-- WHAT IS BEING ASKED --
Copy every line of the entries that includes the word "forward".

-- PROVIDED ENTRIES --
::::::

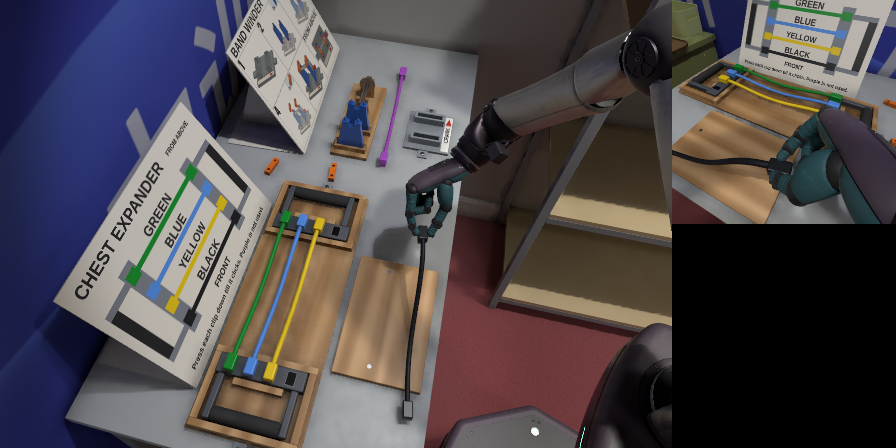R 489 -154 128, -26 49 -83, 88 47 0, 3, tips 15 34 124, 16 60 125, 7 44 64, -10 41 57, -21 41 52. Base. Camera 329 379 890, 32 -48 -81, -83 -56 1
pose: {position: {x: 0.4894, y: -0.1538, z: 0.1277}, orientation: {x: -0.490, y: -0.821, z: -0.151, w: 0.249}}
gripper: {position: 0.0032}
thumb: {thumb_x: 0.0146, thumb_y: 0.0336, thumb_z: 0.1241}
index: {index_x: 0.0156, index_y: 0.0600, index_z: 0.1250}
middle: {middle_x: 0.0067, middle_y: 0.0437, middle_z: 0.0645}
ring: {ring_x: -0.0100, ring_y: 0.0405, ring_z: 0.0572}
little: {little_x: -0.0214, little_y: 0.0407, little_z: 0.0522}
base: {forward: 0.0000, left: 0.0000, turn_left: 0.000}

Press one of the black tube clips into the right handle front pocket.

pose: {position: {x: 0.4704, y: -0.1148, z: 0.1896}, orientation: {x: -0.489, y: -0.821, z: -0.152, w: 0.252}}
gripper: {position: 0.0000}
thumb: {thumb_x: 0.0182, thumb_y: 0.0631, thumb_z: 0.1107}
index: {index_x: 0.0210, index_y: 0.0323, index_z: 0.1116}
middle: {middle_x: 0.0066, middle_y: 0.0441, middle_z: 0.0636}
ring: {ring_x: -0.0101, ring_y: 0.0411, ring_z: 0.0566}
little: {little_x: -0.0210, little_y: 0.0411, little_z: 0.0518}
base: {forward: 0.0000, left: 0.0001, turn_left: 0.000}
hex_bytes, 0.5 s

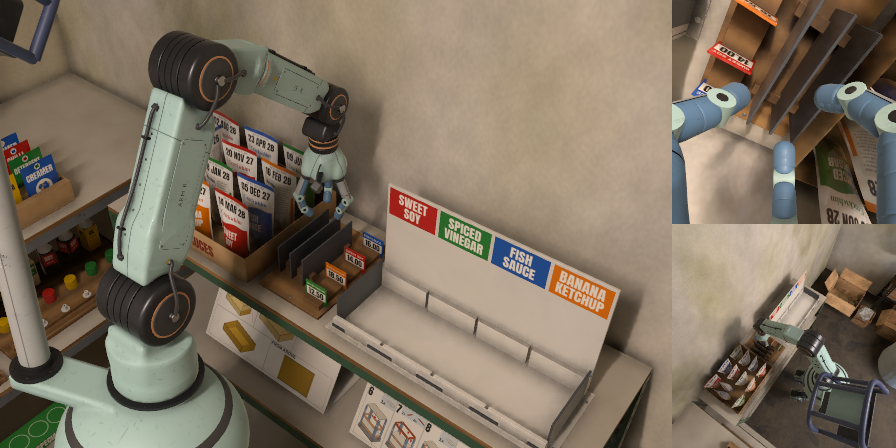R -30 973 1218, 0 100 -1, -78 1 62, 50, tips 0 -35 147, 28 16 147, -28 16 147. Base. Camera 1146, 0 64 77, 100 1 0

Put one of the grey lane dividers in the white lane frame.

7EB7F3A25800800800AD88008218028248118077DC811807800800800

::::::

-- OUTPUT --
base: {forward: 0.0000, left: 0.0000, turn_left: 0.000}
base: {forward: 0.0000, left: 0.0001, turn_left: 0.000}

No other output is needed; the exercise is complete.